Taper talk and crypto crash put pressure on markets

Singapore — Stock markets struggled for traction on Thursday after a jittery session on Wall Street where cryptocurrencies crashed and a hint of tapering talk from the US Federal Reserve drove selling in the bond market and lifted the safe-haven dollar.

Benchmarks in South Korea and Japan were either side of flat in morning trade and Hong Kong’s Hang Seng fell about 0.8% to pull MSCI’s broadest index of Asia-Pacific shares outside Japan down by 0.2%.

Bitcoin, which plunged as much as 30% to $30,000 overnight, was struggling for support around $36,000. US stock futures wobbled just below flat.

Commodities also fell, treasuries nursed losses while the dollar held overnight gains.

Fed minutes published on Wednesday said “a number” of officials thought that if the recovery holds up, it might be appropriate to “begin discussing a plan for adjusting the pace of asset purchases”.

“This is very much the market view, really,” ING economist Rob Carnell said from Singapore, with traders expecting strong hints over the northern hemisphere summer that the taper is coming and that policy support could start to ease in December.

“This is taking us to where we think we’re going to go, and perhaps this removes a little bit of uncertainty around that — so you get a slight increase in bond yields and the dollar rallying a little bit.”

The yield on benchmark 10-year US treasuries rose 4.1 basis points overnight to 1.6830% and dipped to 1.6676% early in Tokyo trade.

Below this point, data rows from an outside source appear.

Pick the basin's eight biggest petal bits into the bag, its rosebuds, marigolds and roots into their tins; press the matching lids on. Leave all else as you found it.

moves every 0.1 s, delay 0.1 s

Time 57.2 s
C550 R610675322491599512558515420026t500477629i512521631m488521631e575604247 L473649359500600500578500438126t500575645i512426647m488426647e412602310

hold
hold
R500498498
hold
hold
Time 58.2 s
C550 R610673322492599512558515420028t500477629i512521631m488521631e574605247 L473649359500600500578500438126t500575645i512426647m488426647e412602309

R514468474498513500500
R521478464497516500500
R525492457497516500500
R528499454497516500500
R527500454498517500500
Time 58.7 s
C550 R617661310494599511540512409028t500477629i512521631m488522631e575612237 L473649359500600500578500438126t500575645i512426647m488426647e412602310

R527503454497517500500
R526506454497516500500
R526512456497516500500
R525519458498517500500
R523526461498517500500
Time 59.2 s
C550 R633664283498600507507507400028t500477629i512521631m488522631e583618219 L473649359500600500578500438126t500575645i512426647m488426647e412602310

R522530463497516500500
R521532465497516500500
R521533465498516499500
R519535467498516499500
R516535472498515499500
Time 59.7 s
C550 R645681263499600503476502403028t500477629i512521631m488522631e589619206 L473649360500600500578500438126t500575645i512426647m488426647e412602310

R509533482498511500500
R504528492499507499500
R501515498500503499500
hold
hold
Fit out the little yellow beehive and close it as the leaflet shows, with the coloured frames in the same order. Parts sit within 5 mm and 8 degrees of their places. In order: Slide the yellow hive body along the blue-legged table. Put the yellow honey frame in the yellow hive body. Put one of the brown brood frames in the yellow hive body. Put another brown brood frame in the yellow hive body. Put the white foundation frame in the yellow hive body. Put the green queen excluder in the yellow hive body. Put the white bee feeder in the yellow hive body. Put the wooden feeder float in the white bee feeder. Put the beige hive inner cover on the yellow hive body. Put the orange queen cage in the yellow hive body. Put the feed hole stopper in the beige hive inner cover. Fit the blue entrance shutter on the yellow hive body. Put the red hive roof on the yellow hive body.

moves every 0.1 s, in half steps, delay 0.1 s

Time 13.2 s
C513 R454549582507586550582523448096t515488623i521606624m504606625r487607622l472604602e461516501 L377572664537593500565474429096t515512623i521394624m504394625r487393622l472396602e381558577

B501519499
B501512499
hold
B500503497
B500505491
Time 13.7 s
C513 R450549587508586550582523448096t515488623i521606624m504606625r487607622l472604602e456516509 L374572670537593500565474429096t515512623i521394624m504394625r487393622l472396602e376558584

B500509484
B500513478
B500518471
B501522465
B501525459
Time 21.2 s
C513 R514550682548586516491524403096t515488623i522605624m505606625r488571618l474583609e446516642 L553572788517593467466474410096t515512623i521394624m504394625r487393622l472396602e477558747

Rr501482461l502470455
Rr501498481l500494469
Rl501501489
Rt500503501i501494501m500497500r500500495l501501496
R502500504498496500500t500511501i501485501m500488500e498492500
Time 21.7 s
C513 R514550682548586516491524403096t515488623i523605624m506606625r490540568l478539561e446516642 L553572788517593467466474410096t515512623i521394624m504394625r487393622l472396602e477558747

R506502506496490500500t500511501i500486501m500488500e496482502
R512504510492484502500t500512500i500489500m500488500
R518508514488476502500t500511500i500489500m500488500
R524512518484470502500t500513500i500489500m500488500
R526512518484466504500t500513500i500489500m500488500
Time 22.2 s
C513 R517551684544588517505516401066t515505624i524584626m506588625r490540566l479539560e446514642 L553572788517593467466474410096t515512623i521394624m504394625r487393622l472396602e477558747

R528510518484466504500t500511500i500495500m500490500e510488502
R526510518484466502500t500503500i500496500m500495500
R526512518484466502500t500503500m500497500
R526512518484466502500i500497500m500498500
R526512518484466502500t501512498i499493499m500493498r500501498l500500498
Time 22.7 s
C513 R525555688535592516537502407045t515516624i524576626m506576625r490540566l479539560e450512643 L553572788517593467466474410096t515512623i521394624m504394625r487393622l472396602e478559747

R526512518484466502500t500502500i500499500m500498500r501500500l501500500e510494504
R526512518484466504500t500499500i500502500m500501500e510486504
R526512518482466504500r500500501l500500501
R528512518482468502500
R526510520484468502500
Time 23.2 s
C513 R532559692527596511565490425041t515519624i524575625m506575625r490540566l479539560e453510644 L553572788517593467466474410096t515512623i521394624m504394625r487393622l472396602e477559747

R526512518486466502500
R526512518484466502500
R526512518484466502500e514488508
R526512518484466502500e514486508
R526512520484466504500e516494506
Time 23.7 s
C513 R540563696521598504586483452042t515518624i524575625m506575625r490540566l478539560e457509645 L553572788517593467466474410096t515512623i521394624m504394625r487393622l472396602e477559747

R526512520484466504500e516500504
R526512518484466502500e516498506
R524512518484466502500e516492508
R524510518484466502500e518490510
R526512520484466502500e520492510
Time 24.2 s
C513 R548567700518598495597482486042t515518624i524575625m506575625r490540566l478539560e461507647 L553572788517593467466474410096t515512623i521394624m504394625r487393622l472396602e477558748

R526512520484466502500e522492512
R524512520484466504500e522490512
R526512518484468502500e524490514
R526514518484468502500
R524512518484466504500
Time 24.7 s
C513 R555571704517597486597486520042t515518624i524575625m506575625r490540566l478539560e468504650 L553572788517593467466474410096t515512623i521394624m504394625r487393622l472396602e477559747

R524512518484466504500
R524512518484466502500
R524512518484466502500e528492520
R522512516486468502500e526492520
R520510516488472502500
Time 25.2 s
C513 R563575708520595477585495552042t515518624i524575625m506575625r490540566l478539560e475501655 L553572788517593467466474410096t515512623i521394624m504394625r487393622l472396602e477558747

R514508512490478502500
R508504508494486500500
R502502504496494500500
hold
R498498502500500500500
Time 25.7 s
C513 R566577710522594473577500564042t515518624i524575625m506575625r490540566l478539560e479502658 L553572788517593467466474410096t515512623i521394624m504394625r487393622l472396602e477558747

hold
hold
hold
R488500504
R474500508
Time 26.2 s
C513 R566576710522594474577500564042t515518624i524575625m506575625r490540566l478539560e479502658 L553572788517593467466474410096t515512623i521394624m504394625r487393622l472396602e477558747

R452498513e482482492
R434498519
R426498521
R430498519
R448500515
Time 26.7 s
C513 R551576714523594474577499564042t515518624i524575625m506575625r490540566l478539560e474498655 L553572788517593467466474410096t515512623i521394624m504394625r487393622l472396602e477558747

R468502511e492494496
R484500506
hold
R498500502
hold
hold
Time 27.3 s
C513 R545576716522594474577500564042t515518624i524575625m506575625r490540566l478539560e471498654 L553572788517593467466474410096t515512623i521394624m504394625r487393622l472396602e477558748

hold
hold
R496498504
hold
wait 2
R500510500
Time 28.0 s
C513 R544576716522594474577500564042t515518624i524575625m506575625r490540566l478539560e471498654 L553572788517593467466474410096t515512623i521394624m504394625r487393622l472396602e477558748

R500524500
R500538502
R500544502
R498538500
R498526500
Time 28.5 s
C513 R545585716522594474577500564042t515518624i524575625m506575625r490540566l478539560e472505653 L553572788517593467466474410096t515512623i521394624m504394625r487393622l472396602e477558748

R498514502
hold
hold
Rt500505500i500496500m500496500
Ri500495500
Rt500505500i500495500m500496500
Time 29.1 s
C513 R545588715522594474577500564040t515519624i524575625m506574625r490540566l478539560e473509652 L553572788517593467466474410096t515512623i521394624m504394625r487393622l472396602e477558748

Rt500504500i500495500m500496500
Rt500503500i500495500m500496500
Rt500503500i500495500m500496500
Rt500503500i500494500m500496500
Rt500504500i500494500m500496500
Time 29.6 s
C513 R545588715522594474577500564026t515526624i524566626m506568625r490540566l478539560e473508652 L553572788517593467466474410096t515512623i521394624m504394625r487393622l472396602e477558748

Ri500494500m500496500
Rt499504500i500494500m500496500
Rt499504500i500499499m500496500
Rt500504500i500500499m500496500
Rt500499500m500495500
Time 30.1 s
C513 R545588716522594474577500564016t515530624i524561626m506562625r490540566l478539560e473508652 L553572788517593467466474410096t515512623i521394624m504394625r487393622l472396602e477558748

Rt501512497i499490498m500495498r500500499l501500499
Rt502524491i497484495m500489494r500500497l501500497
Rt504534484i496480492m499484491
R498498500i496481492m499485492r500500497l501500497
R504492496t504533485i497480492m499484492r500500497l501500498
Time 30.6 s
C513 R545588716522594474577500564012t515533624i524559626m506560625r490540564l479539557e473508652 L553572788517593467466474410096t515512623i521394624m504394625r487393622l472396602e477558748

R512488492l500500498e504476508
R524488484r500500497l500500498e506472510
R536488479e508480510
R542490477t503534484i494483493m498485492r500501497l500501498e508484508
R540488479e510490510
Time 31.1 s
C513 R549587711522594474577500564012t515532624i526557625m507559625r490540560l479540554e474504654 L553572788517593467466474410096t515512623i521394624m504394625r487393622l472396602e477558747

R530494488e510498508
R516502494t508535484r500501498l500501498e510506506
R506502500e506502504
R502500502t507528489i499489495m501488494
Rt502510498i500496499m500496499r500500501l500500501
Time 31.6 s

The dollar scraped itself off a four-month low to hover around $1.2183/€.

The dollar also rose through its 20-day moving average against the yen, Aussie and kiwi. It last bought ¥109.17 and the dollar index was last at 90.149.

On Wall Street overnight the S&P 500 closed 0.3% lower and the Nasdaq was flat, something of a recovery after each dropped more than 1.6% during the session.

Crypto crushed 

The trigger for sharp falls in bitcoin, ether and other cryptocurrencies appeared to be China’s move on Tuesday to reinforce strict curbs on crypto trading by barring financial institutions from providing transaction services.

Traders said the huge run-up in prices for the asset class in recent months meant that gravity also probably played a role, as well as Tesla boss Elon Musk’s apparent cooling on bitcoin over the amount of energy consumed in processing transactions.

Outages at several major trading platforms during the maelstrom, which also set ether tumbling nearly 50%, also did little to inspire confidence. Though well above overnight lows, ether and bitcoin remained under pressure on Thursday.

“It’s not just crypto — although that is the poster child of this movement — but SPACs [special purpose acquisition companies], recent IPOs [initial public offerings], ARK Innovation and Tesla, to name a few, have all lost their bid,” said Chris Weston, head of research at brokerage Pepperstone in Melbourne.

“For me, the overriding factor is liquidity and the timing of lower liquidity, and that is having huge ramifications — we are debating, not just a slower pace of central bank asset purchases [quantitative easing, or QE], but when QE comes to an end.”

Elsewhere industrial commodities fell sharply on Thursday after China said it would strengthen its management of supply and demand to curb unreasonable rises.

Dalian iron ore futures fell 7% in early trade and coal futures fell 8% , triggering a downside limit.

Crude oil came off overnight lows but remained under pressure on worries about fresh Covid-19 curbs in Asia crimping demand and about the US rates outlook.

Brent crude was last steady at $66.70 a barrel and US crude at $63.29.